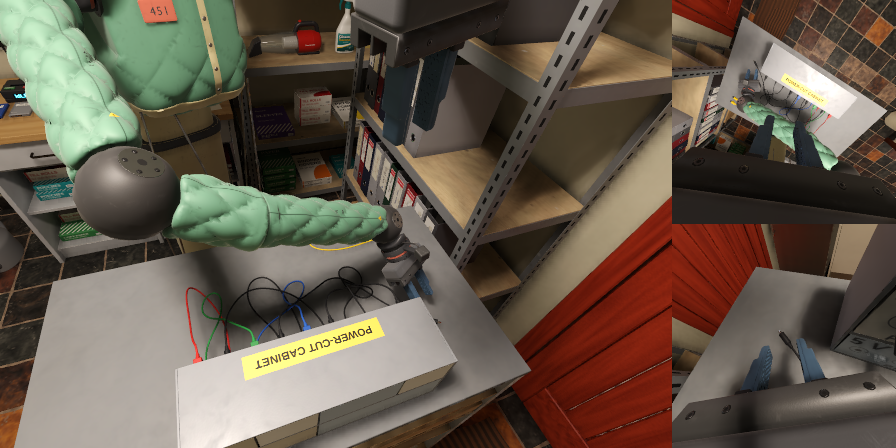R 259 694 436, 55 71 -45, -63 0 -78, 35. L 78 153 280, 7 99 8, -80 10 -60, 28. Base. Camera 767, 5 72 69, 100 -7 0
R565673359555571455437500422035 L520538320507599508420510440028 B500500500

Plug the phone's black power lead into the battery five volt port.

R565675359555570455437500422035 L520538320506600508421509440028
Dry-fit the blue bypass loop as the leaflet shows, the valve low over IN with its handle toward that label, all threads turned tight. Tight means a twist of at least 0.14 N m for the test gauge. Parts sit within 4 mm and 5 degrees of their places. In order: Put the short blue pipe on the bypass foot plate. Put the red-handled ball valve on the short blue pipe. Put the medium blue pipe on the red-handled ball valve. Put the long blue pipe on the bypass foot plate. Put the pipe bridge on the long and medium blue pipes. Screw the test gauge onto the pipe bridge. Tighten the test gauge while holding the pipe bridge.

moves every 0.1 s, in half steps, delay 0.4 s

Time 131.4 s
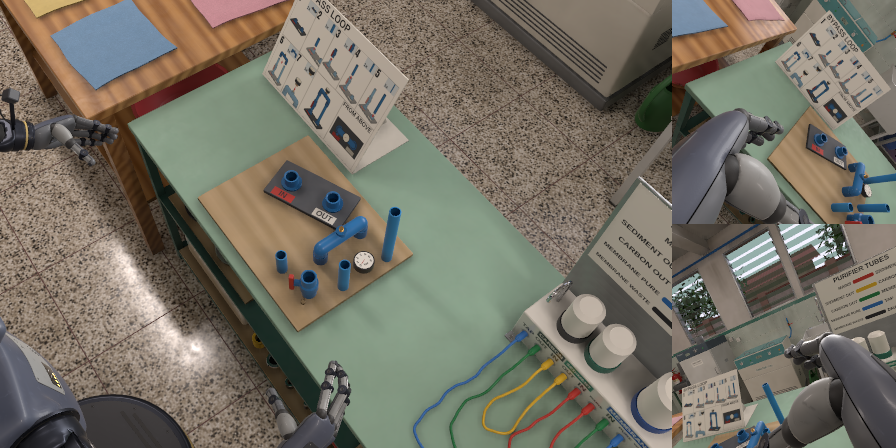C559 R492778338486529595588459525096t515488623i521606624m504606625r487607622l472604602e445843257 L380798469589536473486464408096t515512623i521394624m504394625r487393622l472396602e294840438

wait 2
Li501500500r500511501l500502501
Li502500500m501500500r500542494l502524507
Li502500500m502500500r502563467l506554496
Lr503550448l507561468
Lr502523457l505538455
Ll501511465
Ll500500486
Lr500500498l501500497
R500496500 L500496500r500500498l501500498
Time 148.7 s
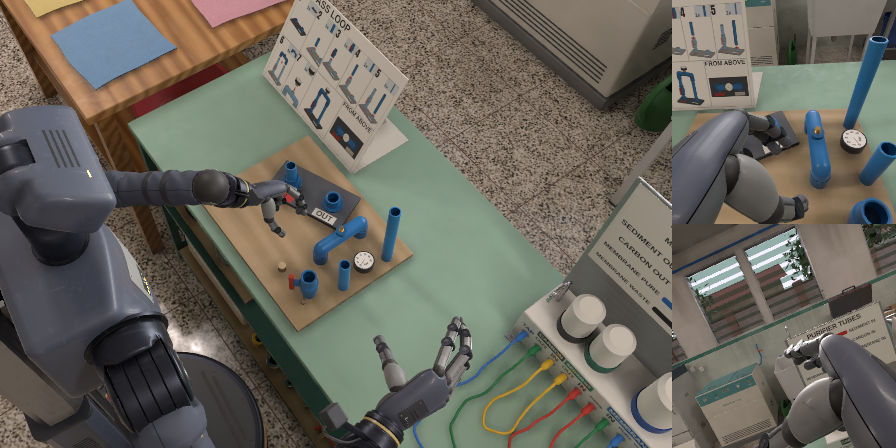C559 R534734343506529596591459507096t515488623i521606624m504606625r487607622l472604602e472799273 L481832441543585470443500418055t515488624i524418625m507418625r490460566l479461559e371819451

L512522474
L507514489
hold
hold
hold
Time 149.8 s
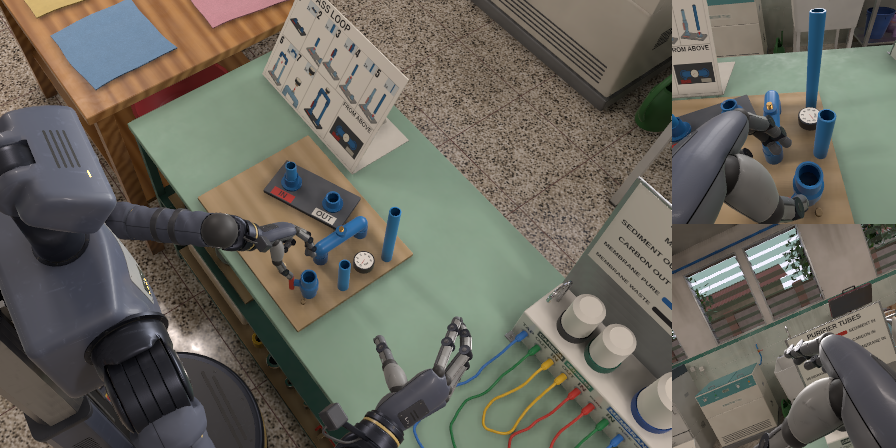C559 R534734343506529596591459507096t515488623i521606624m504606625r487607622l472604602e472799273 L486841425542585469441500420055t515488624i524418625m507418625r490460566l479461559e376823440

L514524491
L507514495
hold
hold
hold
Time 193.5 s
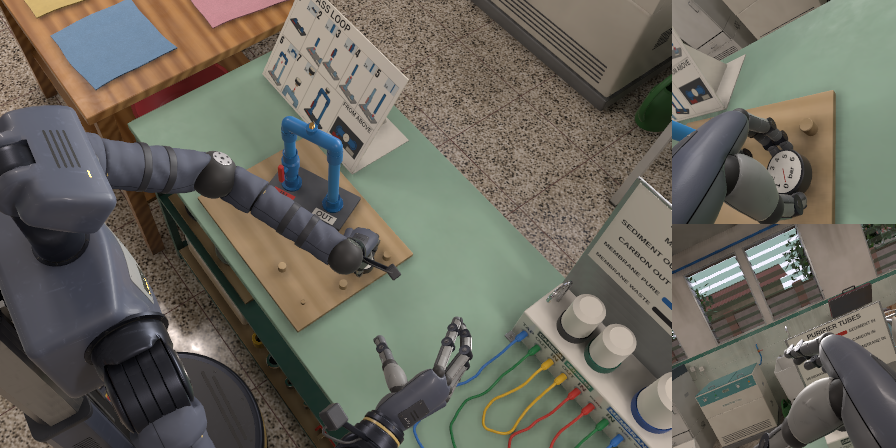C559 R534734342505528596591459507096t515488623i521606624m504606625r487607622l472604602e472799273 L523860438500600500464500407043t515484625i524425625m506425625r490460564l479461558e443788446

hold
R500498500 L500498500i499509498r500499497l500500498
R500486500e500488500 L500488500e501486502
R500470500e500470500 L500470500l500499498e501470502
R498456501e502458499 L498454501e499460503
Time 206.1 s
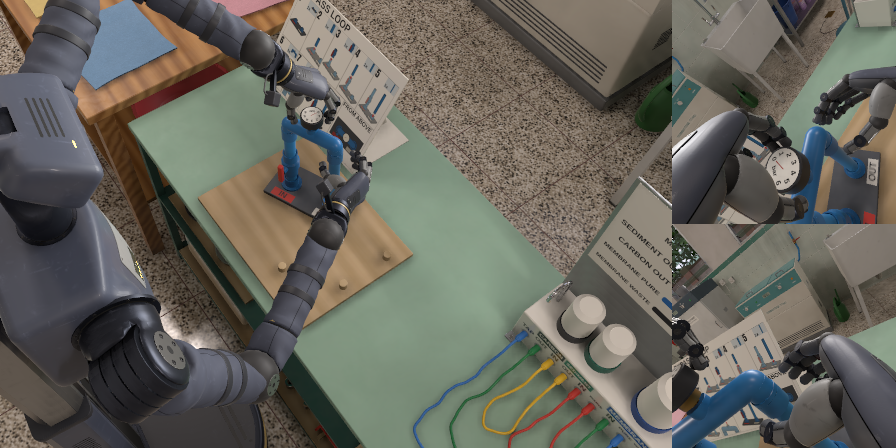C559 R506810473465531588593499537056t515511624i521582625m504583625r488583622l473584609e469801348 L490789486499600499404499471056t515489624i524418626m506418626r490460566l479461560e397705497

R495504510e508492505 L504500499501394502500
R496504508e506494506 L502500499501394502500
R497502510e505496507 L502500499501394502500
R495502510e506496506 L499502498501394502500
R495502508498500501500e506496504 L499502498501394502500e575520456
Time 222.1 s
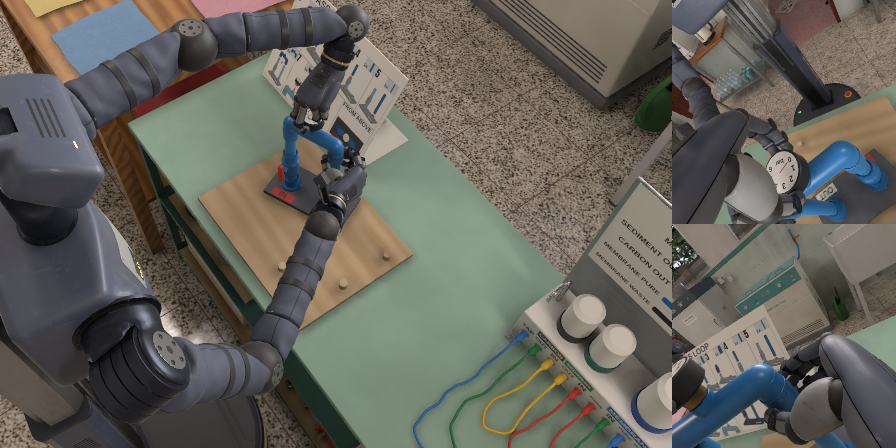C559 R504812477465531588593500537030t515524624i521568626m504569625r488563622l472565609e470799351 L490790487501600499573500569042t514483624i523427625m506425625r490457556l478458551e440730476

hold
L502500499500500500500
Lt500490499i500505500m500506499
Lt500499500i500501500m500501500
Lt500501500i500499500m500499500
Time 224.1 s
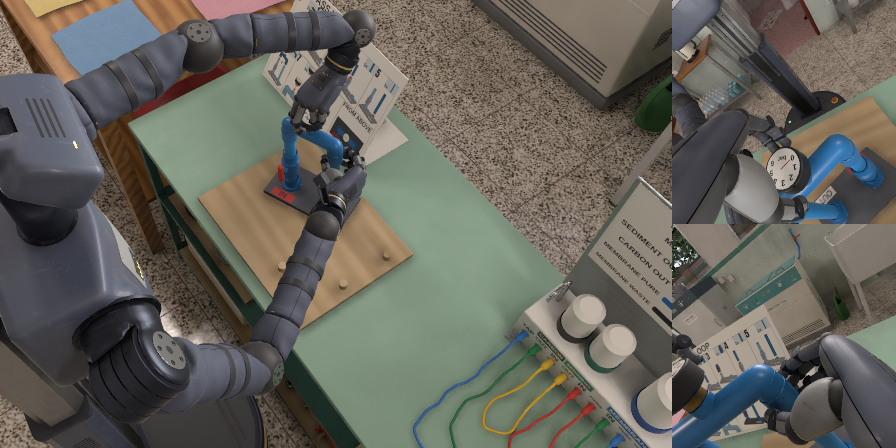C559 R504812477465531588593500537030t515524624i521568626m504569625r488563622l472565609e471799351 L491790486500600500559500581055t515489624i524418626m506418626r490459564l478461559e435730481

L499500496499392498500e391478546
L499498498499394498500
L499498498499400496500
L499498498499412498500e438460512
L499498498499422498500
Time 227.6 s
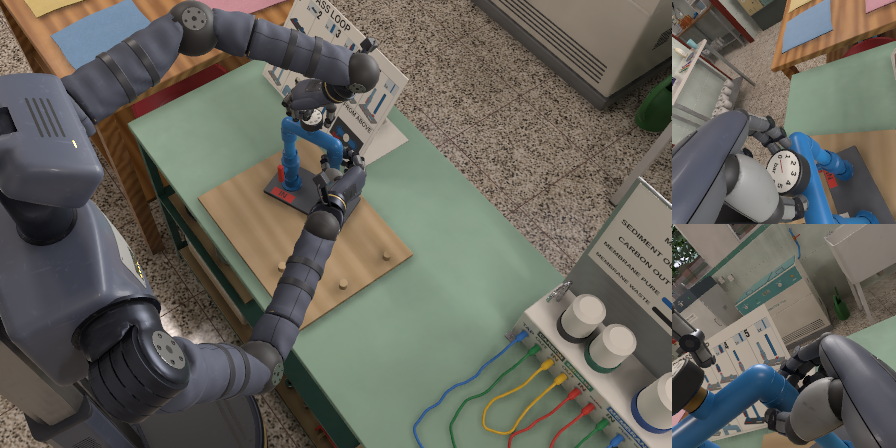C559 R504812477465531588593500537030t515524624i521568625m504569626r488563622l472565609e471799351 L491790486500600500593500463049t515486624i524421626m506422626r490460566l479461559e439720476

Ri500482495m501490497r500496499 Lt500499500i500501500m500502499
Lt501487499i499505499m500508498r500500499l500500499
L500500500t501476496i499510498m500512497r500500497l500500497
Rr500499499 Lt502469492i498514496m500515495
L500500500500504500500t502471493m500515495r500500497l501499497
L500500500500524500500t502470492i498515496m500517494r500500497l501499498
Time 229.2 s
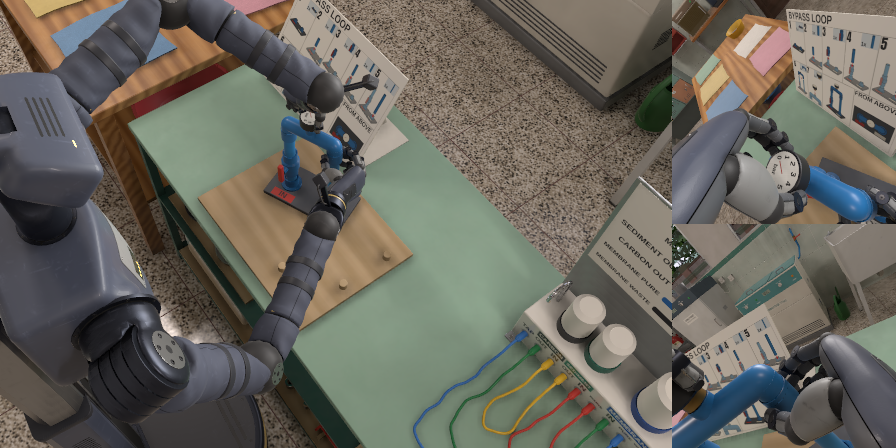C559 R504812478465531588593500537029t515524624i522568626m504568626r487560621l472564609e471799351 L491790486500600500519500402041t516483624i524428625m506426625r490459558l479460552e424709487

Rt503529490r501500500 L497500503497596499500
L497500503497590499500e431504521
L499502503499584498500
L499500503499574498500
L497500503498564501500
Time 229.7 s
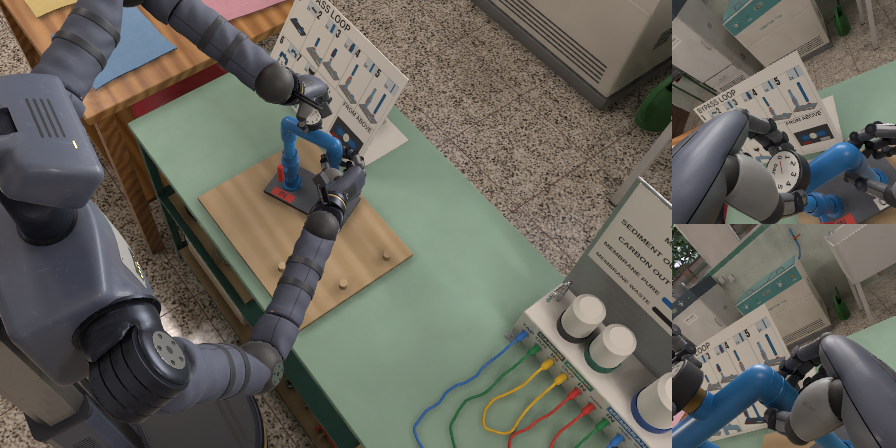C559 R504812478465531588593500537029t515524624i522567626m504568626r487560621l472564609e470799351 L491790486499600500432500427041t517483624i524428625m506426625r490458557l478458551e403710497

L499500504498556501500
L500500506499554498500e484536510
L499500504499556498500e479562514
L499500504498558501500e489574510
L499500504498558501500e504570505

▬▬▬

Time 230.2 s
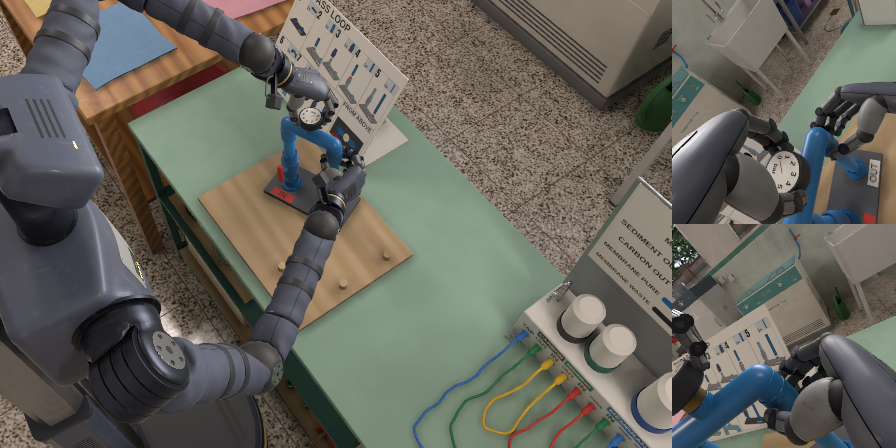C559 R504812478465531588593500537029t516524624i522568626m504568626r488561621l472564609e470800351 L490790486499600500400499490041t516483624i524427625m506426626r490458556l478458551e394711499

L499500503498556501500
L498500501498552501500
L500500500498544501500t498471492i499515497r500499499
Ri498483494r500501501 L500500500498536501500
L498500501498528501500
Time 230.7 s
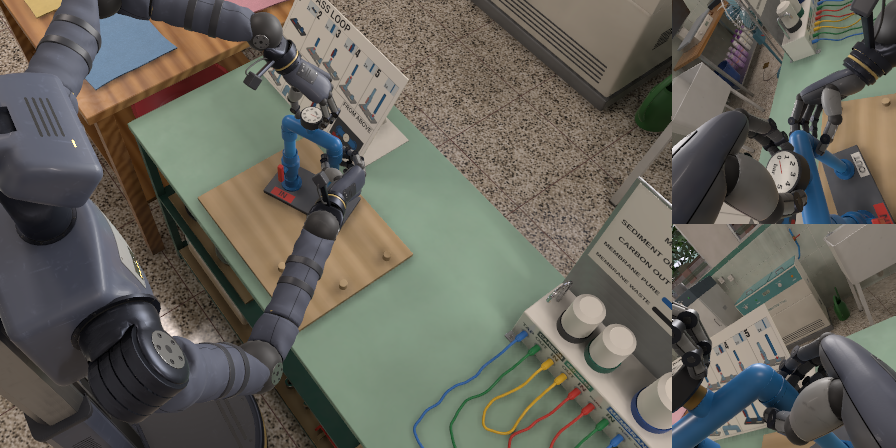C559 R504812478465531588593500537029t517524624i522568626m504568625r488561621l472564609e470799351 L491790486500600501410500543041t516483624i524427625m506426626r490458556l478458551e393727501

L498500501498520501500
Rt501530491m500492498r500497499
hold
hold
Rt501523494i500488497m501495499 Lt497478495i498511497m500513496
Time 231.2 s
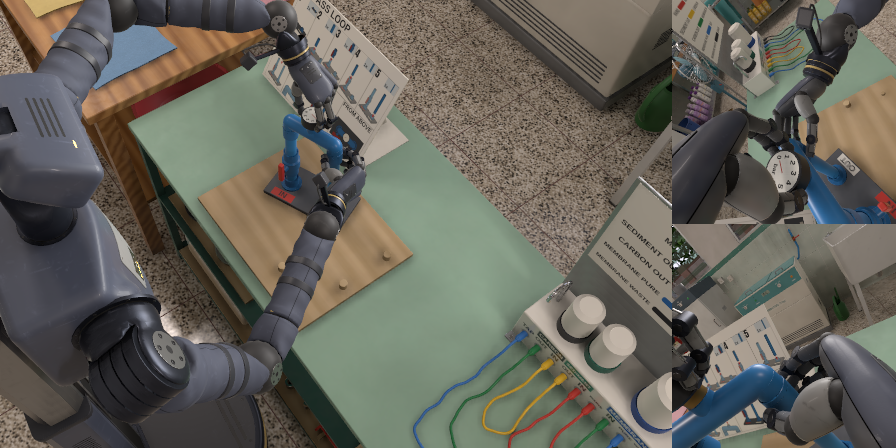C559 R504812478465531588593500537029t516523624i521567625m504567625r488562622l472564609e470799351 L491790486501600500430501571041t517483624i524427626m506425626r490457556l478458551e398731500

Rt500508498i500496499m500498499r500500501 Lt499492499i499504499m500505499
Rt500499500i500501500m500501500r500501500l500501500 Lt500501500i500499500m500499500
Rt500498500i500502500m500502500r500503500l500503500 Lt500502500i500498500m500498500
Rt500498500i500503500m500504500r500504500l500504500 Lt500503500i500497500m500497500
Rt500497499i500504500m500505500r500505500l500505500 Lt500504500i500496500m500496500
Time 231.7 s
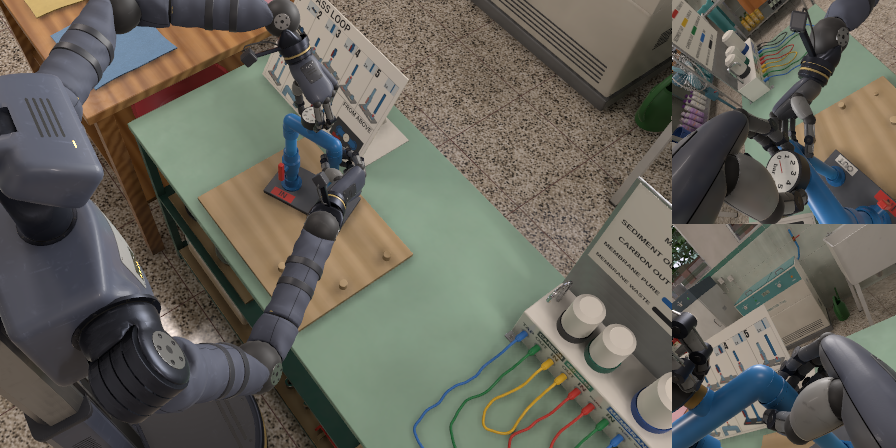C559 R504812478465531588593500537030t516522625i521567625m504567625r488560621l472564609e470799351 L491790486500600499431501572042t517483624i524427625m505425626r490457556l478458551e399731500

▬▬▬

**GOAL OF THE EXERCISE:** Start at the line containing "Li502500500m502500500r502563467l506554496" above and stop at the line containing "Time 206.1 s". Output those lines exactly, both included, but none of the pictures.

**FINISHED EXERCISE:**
Li502500500m502500500r502563467l506554496
Lr503550448l507561468
Lr502523457l505538455
Ll501511465
Ll500500486
Lr500500498l501500497
R500496500 L500496500r500500498l501500498
Time 148.7 s
C559 R534734343506529596591459507096t515488623i521606624m504606625r487607622l472604602e472799273 L481832441543585470443500418055t515488624i524418625m507418625r490460566l479461559e371819451

L512522474
L507514489
hold
hold
hold
Time 149.8 s
C559 R534734343506529596591459507096t515488623i521606624m504606625r487607622l472604602e472799273 L486841425542585469441500420055t515488624i524418625m507418625r490460566l479461559e376823440

L514524491
L507514495
hold
hold
hold
Time 193.5 s
C559 R534734342505528596591459507096t515488623i521606624m504606625r487607622l472604602e472799273 L523860438500600500464500407043t515484625i524425625m506425625r490460564l479461558e443788446

hold
R500498500 L500498500i499509498r500499497l500500498
R500486500e500488500 L500488500e501486502
R500470500e500470500 L500470500l500499498e501470502
R498456501e502458499 L498454501e499460503
Time 206.1 s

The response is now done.